Lira tem defendido o retorno do auxílio, aprovado pelo Congresso em março de 2020 e pago pelo governo de abril a dezembro, como uma das medidas de enfrentamento à crise gerada pela pandemia de covid-19.

“Urge que o ministro [da Economia, Paulo] Guedes nos dê, com sensibilidade do governo, uma alternativa viável dentro dos parâmetros da economia, como ele pensa e como a sociedade deseja. A situação está ficando crítica para a população e a gente tem que encontrar uma alternativa”, disse o presidente da Câmara.

Equilíbrio fiscal

Segundo Lira, o pagamento de novas parcelas do auxílio não precisa depender da aprovação de projetos defendidos pelo governo, como as Propostas de Emenda à Constituição (PECs) Emergencial e do Pacto Federativo, que tratam de medidas de equilíbrio fiscal.
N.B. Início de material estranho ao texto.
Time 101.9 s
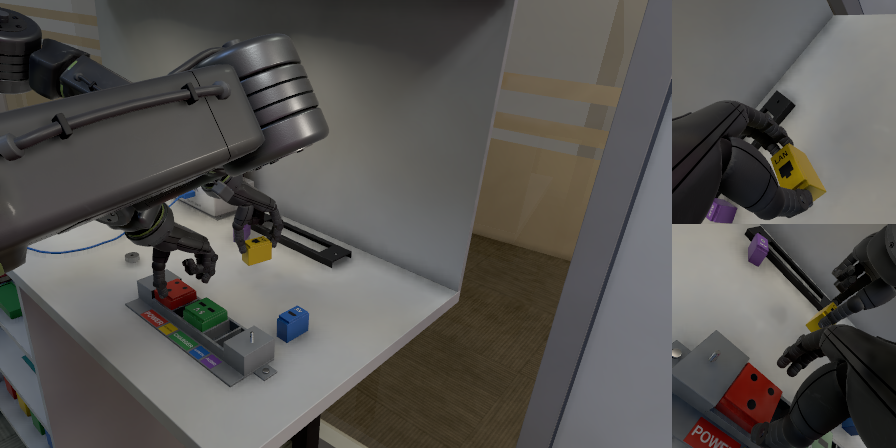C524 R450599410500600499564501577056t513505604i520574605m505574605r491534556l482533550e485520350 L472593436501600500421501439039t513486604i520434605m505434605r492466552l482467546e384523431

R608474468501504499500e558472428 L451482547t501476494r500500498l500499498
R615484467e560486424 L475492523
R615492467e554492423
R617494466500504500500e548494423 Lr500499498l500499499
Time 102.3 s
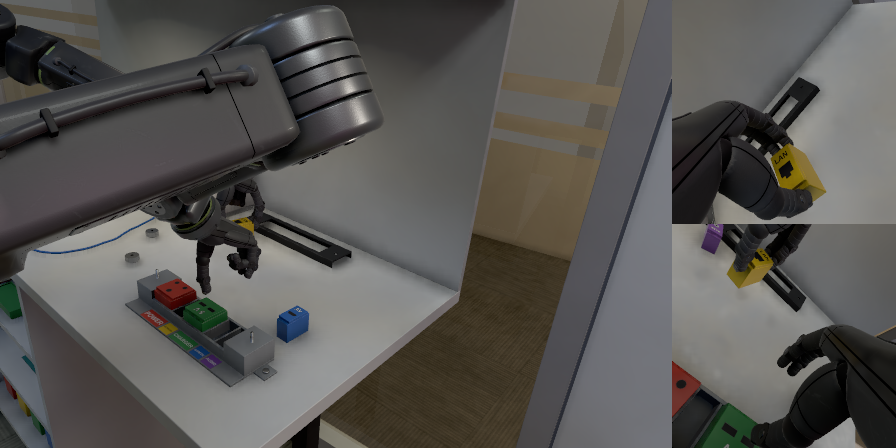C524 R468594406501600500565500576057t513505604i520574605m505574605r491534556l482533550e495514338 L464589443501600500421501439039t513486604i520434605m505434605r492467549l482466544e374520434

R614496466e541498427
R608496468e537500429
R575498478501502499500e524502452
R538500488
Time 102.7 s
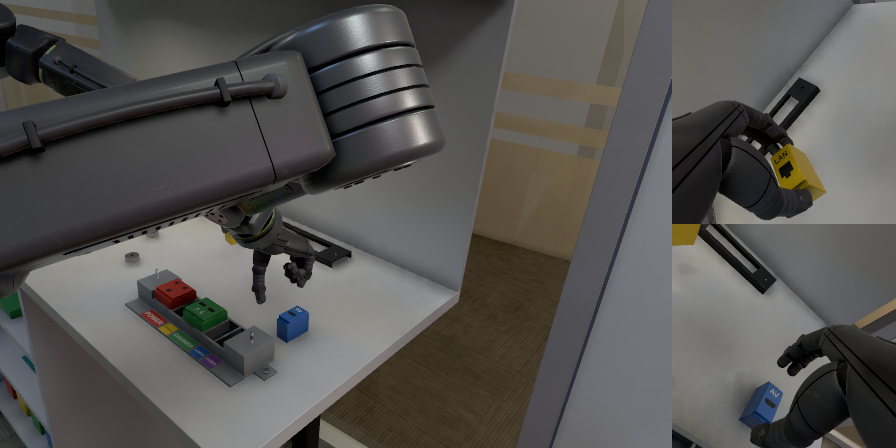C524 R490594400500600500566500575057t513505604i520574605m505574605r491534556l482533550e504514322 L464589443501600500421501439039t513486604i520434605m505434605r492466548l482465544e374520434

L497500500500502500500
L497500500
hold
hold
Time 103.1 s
Lira destacou que as PECs darão uma sinalização positiva para a economia. Ele disse ainda que com a aprovação das propostas, seria possível substituir o auxílio emergencial por um novo programa social. Lira ressaltou, entretanto, que a tramitação das propostas deve começar logo após o Carnaval, com o funcionamento das comissões.

“As PECs caminharão independente disso. Agora, é lógico que elas são um subsídio importantíssimo de sinalização de uma estabilização econômica, social, de destravamento do crescimento do Brasil, e isso impacta diretamente no humor, na economia e na facilitação dos temas como o auxílio ou a criação de um novo programa. O auxílio seria transitório até chegarmos neste ponto”, afirmou.
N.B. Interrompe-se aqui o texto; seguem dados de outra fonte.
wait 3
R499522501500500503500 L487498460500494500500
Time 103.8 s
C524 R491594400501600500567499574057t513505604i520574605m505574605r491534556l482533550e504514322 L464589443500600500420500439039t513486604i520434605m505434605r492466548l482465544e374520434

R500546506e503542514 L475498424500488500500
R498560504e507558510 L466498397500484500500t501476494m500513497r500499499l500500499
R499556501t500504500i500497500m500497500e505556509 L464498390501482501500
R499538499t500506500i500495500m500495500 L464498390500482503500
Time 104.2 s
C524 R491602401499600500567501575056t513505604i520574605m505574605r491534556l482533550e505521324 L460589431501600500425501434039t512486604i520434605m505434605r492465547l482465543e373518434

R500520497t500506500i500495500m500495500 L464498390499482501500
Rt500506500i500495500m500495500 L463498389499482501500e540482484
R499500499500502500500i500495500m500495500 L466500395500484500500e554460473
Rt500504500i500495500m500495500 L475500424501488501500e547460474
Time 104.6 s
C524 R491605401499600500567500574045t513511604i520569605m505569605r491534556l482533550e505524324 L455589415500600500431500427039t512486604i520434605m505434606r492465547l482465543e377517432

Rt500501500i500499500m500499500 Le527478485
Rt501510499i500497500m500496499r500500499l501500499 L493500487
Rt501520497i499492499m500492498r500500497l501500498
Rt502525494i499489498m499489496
Lira disse que ainda não tratou com Guedes sobre a retomada do pagamento, qual o valor das parcelas ou de onde sairão os recursos. Ele lembrou que o Orçamento de 2021, enviado pelo governo ao Congresso Nacional, ainda não foi votado. A proposta orçamentária não prevê o pagamento do auxílio.

Teto de gastos

De acordo com o presidente da Câmara, as soluções para o pagamento do auxílio devem levar em conta o teto de gastos, que determina que o total das despesas do governo não pode crescer acima do que foi gasto no ano anterior, corrigido pela inflação.

“Nada fora do teto. Não há possibilidade de fazer nenhum movimento que quebre as regras que nós mesmos criamos, a não ser com a pandemia, com uma segunda onda muito grave, o governo teria seus mecanismos”, disse.

Fonte de recursos

Nessa quarta-feira (10), o ministro da Economia, Paulo Guedes, defendeu que as discussões sobre a retomada do auxílio emergencial sejam acompanhadas da responsabilidade fiscal, com a busca de uma fonte de recursos para financiar a recriação do benefício.
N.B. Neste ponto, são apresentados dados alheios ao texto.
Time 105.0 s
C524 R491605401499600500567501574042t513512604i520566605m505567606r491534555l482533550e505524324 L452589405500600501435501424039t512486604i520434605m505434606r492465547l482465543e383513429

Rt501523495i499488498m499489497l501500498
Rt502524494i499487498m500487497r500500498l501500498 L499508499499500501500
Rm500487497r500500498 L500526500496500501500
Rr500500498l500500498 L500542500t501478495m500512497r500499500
Para Guedes, o dinheiro para bancar uma nova rodada do auxílio emergencial terá de vir do próprio Orçamento deste ano, em vez de ser financiado pelo aumento da dívida pública.

“Temos o compromisso com as futuras gerações do Brasil. Temos que pagar pelas nossas guerras. Se estamos em guerra com o vírus, temos que arcar e não simplesmente empurrar esse custo para as gerações futuras”, afirmou o ministro.

Argumentando que a economia e a saúde caminham juntas, Guedes disse que os presidentes da Câmara, Arthur Lira, e do Senado, Rodrigo Pacheco, estão empenhados em conciliar as demandas sociais com a responsabilidade fiscal. “Esse compromisso de sensibilidade social e de responsabilidade fiscal é justamente a marca de um Congresso reformista, de um governo determinado, e de lideranças políticas construtivas que temos hoje no Brasil”, disse Guedes, nessa quarta-feira.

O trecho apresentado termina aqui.